A possible fitness test would be to minimize the time needed to realize the viewport the user moves to.
* Only proactively realize down to what user has set as normal/start resolution
Realizing on a more detailed mipmap/zoom level than this could be an operation. Could also be a priority thing.
* New bottlenecks: Performance of persistence to disk, and memory usage on large documents
As performance/responsiveness of the brush/rendering engine is no longer a limiting factor for
working on larger documents, other issues will become more obvious. At some point saving the document
as raster regularly will become overly tedious (its already bad), and keeping it all in memory will be challenging.

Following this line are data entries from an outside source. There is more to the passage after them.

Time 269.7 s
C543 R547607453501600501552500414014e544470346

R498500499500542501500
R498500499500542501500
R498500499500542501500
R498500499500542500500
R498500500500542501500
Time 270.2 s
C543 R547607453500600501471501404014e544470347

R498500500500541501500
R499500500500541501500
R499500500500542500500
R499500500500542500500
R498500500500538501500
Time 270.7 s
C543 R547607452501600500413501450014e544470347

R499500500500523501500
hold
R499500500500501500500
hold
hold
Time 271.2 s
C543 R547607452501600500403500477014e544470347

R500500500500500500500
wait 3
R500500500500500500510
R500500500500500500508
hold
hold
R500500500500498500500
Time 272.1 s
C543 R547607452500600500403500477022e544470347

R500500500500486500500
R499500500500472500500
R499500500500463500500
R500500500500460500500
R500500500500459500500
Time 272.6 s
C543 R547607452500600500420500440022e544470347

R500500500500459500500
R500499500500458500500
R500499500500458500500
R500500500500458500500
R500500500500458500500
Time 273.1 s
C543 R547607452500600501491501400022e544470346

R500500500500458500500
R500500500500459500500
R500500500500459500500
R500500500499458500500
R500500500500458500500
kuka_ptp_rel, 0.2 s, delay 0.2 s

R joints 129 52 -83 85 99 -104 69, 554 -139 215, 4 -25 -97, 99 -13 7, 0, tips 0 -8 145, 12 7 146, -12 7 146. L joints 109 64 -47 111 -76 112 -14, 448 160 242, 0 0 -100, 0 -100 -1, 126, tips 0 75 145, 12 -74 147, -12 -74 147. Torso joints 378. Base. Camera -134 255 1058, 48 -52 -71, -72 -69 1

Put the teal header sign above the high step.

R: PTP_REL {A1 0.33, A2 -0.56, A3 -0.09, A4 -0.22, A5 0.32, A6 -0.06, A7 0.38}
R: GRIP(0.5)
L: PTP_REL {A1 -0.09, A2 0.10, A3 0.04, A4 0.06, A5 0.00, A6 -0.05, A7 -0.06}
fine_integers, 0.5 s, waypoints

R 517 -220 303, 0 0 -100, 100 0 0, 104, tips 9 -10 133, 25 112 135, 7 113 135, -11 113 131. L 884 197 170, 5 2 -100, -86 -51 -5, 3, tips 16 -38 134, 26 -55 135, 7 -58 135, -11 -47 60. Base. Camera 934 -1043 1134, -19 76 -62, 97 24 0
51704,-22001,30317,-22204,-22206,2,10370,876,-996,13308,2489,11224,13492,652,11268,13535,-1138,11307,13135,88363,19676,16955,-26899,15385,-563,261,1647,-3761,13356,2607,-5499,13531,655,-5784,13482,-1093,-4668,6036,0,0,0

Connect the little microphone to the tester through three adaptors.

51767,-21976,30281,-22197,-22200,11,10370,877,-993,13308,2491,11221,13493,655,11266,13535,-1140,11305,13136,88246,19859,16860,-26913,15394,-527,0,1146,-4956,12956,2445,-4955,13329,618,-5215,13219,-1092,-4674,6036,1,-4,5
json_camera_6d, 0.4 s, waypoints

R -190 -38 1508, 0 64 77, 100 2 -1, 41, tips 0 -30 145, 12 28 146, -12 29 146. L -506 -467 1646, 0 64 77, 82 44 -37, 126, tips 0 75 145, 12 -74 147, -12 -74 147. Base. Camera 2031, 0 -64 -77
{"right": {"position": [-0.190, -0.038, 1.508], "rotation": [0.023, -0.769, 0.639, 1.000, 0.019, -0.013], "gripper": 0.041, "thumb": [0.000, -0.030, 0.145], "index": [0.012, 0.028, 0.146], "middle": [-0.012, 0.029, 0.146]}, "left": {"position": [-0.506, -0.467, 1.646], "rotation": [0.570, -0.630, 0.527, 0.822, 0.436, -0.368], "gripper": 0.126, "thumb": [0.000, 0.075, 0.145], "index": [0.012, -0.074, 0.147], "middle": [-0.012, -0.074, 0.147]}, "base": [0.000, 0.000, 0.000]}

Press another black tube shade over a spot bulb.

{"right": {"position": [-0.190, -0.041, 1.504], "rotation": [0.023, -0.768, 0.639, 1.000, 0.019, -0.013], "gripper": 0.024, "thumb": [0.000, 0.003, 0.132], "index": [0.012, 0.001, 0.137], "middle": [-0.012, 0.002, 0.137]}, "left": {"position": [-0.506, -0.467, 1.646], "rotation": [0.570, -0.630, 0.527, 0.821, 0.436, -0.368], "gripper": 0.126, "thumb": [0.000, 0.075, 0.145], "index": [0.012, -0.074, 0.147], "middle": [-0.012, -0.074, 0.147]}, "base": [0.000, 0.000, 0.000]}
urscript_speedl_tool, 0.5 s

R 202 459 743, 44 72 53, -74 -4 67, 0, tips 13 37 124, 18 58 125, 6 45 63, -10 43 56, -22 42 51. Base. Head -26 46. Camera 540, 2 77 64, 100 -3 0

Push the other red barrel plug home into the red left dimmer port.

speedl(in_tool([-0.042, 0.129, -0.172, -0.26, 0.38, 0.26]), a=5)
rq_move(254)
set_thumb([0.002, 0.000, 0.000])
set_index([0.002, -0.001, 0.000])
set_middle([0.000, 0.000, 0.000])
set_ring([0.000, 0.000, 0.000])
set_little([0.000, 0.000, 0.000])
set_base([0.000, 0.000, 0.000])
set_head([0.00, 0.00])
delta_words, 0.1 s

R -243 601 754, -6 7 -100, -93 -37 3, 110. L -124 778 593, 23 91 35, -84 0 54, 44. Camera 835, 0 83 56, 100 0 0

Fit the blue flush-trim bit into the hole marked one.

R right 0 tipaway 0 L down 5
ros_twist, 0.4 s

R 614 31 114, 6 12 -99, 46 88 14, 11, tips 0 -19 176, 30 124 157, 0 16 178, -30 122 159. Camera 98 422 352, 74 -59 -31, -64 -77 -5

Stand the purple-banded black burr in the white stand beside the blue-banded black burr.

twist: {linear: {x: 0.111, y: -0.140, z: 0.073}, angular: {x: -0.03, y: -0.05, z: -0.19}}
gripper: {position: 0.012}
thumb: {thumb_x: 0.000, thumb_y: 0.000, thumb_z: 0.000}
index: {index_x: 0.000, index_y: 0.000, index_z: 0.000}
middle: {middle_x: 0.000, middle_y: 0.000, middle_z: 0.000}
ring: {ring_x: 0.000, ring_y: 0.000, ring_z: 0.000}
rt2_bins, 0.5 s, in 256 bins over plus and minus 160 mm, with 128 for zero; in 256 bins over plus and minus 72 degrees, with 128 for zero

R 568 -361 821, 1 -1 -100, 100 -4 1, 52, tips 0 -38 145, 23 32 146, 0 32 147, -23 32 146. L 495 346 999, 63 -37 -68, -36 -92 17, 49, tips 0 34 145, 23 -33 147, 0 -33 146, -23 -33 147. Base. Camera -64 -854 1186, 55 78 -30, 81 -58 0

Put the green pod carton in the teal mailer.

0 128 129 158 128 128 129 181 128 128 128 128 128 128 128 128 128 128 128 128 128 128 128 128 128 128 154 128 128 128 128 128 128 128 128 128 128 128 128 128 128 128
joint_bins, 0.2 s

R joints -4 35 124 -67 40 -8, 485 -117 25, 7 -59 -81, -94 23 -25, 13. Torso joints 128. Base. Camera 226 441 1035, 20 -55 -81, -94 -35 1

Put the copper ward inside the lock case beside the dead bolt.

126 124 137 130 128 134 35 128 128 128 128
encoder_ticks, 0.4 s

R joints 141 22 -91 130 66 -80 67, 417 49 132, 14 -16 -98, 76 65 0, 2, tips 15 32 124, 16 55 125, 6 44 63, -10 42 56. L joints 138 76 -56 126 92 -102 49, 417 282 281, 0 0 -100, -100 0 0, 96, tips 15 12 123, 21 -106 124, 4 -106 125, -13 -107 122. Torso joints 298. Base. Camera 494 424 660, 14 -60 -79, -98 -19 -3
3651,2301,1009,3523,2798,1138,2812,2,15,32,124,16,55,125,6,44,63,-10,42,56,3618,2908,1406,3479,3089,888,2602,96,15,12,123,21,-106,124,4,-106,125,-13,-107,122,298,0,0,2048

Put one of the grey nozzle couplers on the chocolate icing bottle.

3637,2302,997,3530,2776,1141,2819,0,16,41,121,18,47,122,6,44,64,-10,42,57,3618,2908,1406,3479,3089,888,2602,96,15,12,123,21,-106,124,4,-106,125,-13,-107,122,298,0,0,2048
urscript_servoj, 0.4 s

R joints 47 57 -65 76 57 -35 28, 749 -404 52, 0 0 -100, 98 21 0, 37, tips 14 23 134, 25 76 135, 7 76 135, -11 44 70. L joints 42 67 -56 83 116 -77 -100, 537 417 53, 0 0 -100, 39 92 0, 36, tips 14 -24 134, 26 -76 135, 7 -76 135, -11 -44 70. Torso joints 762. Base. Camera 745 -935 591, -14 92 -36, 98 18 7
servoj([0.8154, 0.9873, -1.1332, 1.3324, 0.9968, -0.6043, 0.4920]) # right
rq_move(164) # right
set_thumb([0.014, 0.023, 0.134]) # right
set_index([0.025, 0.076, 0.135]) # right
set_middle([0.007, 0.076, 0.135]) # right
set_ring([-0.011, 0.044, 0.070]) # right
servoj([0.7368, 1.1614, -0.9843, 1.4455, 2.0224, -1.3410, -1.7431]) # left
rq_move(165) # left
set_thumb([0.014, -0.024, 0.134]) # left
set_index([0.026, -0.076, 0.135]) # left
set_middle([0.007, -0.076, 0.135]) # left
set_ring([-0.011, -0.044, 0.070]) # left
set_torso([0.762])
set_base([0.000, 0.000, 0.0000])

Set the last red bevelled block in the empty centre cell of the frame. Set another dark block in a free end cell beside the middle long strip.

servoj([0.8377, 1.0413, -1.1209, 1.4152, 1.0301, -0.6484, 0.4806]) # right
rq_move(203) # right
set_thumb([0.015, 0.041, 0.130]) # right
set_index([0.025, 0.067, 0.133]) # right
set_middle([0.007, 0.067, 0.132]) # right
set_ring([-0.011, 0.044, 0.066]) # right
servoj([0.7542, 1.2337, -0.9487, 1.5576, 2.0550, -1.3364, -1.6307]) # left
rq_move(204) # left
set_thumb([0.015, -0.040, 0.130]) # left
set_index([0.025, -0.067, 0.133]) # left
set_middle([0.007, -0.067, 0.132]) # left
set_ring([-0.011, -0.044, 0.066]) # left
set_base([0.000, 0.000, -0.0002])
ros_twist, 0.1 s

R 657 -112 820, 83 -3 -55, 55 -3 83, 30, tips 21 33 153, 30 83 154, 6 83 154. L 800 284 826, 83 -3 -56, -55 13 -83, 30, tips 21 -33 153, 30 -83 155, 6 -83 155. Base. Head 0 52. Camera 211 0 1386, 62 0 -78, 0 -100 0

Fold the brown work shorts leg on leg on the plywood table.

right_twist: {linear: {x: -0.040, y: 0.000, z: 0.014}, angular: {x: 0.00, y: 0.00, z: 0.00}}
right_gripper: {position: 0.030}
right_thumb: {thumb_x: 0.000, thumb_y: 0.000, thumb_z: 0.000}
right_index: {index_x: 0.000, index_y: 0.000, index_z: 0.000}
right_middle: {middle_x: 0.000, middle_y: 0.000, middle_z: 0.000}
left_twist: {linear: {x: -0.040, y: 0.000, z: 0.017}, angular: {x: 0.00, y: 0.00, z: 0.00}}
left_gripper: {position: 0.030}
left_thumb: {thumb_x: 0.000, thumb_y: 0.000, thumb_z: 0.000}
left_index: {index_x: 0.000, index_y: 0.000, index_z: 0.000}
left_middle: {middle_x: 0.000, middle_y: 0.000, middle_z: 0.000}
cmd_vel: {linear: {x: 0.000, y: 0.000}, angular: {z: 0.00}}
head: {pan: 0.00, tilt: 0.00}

Moving the canonical document format (on disk and in-memory) to a journal could eliminate this. One would then
treat the mipmap pyramid as a tile cache when persisted, and possibly the same when in-memory.
* Keeping operationqueues from growing without bounds
At 64 px tile size, and 50 bytes per DrawDab op, can keep ~1000 ops in queue before it reaches size of the pixel buffer
Depending on brush used, this could be filled in seconds. Being instead able to refer to a revision in the document
journal, and calculate ops on-demand would make this problem go away. Compacting the document journal a different problem.
Implementation
* Store operation queues on all levels in the mipmap pyramid, not just on 0
* When brush dabs are drawn, just store them in operation queue(s)
* Defer realization/processing of tiles until they are requested explicitly.
IDEA: GPU-based processing
===========================
There would be three major aspects of this:
* GPU-powered viewport transformations
Fairly straightforward: use a GLSL shader to transform GPU texture for display.
Can be introduced incrementally, just processing and uploading texture from CPU on-demand
* GPU-powered layer compositing.
Should be fairly straightforward: use a GLSL shader
Possible problems: how to address variable variable number of layers?
Cannot iterate a variable amount of times in for loop
Workaround: limit max layers (in one pass?), break early
Can be introduced incrementally and combined with CPU-based brush engine. However,
the increased data to migrate to GPU may cause performance to go down?
* GPU-powered brush engine. See libmypaint's PERFORMANCE too.
GEGL and its GPU-side tile store, OpenCL processing would be worthwhile to have a look at
before starting any serious work in this area.
TODO: Improved tests
====================
* Implement a GUI benchmark/mode that tracks total processing pipeline time/latency.
Parameterize on brush+settings, ability to calculate average and max latencies,
maybe also plot the distribution or measure according to deadlines
* Implement a test which determines the throughput in Megapixels/second
Use this to do ballpark estimates of how much more performance potential there is left with CPU, and
how much we could gain by alternative technology like GPU.